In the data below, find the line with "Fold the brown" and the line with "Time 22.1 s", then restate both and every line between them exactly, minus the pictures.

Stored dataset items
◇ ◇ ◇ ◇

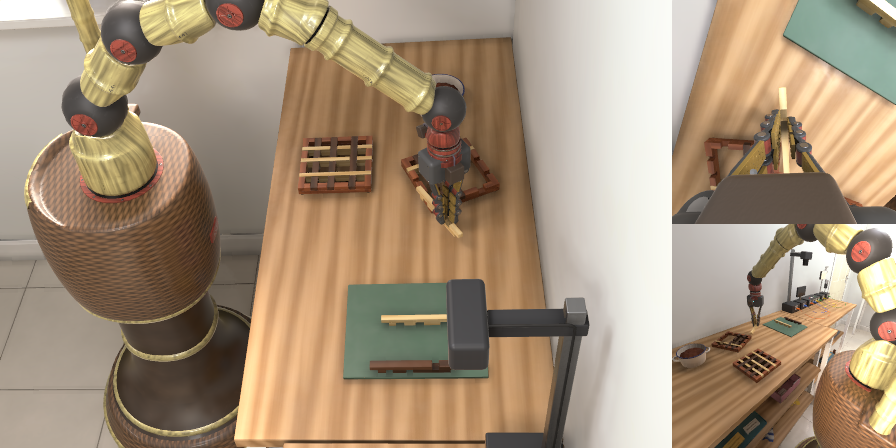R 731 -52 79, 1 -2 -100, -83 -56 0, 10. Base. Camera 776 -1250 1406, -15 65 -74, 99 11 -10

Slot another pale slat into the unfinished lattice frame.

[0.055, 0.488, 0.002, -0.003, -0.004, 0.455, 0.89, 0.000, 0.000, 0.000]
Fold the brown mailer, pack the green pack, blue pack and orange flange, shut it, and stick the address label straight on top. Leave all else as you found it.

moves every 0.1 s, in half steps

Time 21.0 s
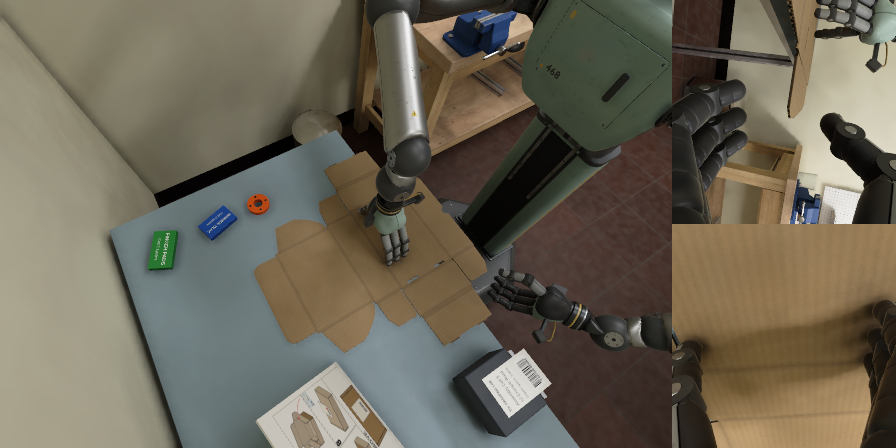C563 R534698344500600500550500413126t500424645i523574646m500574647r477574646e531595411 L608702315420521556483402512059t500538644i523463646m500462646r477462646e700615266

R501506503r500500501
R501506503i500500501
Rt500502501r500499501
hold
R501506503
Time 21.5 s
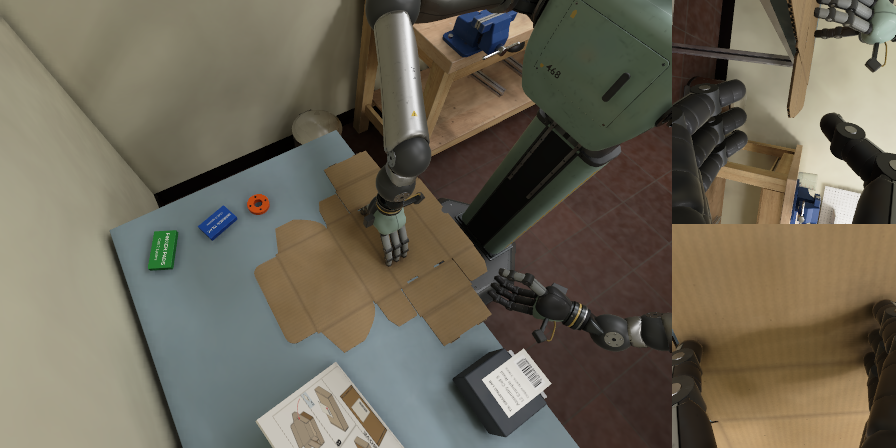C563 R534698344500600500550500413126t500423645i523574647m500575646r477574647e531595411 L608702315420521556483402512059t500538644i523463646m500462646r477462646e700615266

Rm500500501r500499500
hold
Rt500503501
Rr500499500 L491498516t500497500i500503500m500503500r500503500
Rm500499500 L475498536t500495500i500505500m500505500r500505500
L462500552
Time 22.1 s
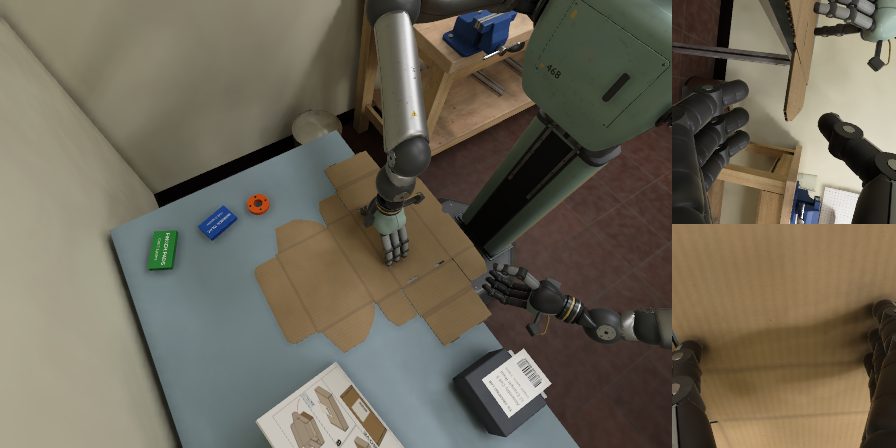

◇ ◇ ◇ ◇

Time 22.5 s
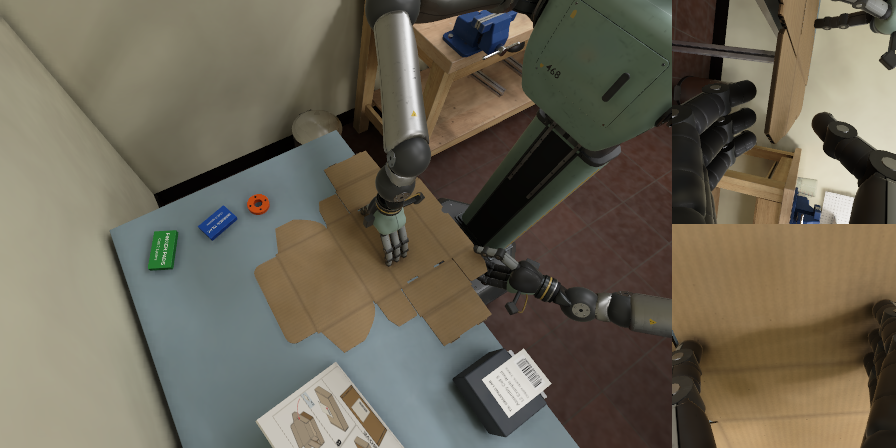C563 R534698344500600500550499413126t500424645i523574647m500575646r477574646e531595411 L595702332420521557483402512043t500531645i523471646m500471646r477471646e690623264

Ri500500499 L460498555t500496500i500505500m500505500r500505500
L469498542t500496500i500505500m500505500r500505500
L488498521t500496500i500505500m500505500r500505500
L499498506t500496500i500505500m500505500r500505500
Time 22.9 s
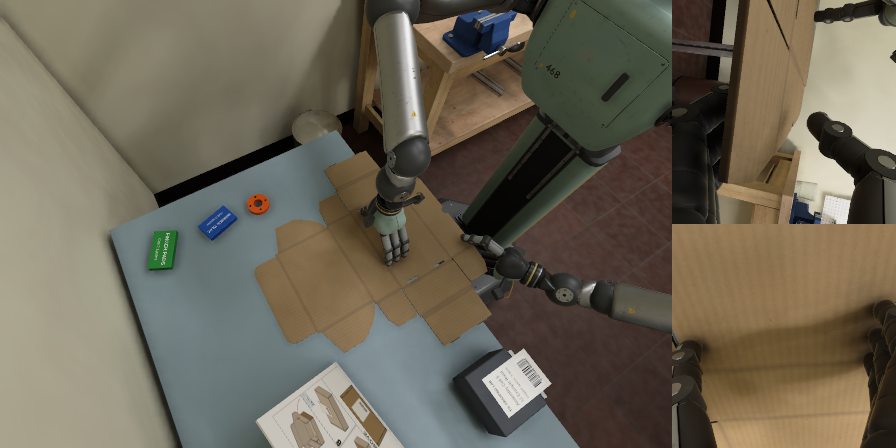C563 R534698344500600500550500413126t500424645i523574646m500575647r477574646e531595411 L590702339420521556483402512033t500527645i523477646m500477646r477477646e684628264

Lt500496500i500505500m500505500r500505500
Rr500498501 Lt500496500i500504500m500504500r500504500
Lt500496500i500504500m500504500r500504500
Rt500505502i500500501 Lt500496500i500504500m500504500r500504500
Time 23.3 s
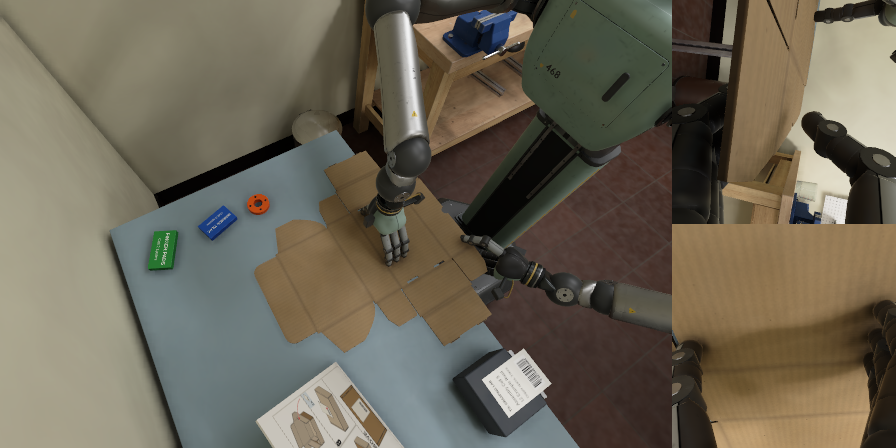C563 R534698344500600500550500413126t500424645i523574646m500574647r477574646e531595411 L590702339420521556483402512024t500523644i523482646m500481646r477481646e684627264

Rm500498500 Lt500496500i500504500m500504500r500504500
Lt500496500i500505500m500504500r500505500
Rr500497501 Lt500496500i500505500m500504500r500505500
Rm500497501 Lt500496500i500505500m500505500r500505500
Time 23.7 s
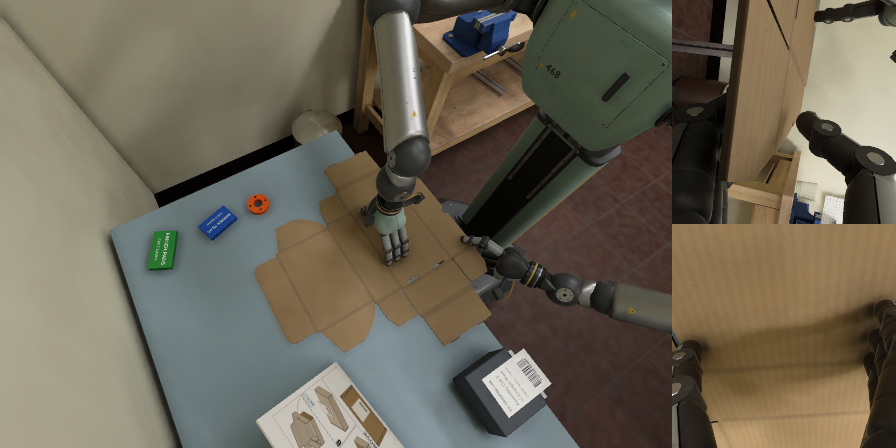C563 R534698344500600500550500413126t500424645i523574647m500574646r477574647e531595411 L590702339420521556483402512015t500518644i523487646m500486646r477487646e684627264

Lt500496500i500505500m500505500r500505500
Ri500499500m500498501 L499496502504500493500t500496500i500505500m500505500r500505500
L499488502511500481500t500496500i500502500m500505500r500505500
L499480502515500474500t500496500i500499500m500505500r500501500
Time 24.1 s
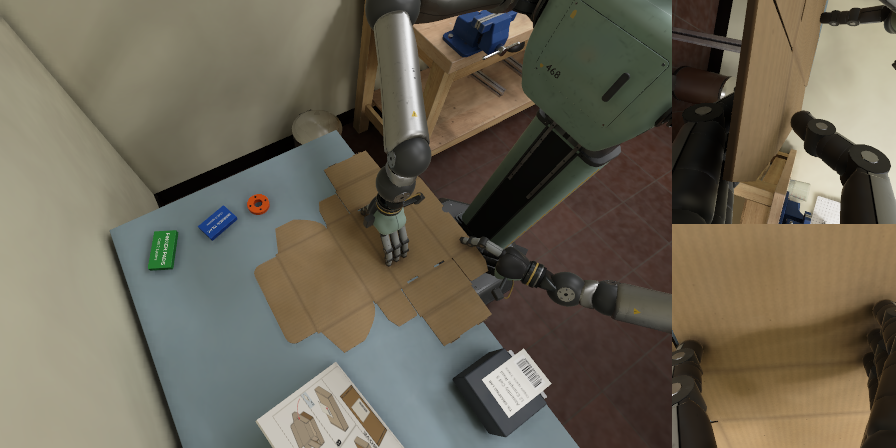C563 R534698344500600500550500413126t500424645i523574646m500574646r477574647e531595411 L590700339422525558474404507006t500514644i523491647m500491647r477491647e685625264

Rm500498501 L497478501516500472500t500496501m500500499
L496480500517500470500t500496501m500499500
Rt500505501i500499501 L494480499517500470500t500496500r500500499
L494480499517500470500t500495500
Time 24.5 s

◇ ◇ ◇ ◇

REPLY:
Fold the brown mailer, pack the green pack, blue pack and orange flange, shut it, and stick the address label straight on top. Leave all else as you found it.

moves every 0.1 s, in half steps

Time 21.0 s
C563 R534698344500600500550500413126t500424645i523574646m500574647r477574646e531595411 L608702315420521556483402512059t500538644i523463646m500462646r477462646e700615266

R501506503r500500501
R501506503i500500501
Rt500502501r500499501
hold
R501506503
Time 21.5 s
C563 R534698344500600500550500413126t500423645i523574647m500575646r477574647e531595411 L608702315420521556483402512059t500538644i523463646m500462646r477462646e700615266

Rm500500501r500499500
hold
Rt500503501
Rr500499500 L491498516t500497500i500503500m500503500r500503500
Rm500499500 L475498536t500495500i500505500m500505500r500505500
L462500552
Time 22.1 s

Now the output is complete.